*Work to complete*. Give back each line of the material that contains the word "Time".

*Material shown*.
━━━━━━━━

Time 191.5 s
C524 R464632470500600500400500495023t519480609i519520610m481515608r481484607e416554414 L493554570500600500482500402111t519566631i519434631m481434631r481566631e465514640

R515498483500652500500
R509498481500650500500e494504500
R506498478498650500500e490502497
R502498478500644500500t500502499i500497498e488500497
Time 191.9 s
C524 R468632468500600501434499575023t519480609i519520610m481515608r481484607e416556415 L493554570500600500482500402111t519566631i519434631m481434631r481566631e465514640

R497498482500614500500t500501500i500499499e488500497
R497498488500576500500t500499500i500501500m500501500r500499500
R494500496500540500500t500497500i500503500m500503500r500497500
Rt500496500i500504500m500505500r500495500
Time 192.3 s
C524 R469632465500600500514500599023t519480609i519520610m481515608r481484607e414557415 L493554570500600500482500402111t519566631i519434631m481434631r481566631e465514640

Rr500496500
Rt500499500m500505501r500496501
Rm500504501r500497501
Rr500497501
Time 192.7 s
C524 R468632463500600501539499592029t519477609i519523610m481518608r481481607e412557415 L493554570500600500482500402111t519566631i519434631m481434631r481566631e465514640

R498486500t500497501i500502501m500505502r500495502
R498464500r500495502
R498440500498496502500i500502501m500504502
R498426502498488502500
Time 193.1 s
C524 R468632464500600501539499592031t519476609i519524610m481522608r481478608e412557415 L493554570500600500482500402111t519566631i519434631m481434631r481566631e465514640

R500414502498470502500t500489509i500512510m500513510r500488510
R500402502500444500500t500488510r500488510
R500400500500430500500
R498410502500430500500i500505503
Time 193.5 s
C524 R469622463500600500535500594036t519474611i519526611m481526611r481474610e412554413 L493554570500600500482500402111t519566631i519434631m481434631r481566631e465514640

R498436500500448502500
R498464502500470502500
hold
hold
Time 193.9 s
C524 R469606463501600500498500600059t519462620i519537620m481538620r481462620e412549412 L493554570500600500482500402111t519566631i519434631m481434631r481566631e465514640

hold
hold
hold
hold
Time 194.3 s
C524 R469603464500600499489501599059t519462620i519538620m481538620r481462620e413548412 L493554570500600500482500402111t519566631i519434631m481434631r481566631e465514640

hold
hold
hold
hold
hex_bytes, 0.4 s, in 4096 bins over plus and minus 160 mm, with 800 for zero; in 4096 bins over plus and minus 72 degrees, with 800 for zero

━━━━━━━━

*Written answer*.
Time 191.5 s
Time 191.9 s
Time 192.3 s
Time 192.7 s
Time 193.1 s
Time 193.5 s
Time 193.9 s
Time 194.3 s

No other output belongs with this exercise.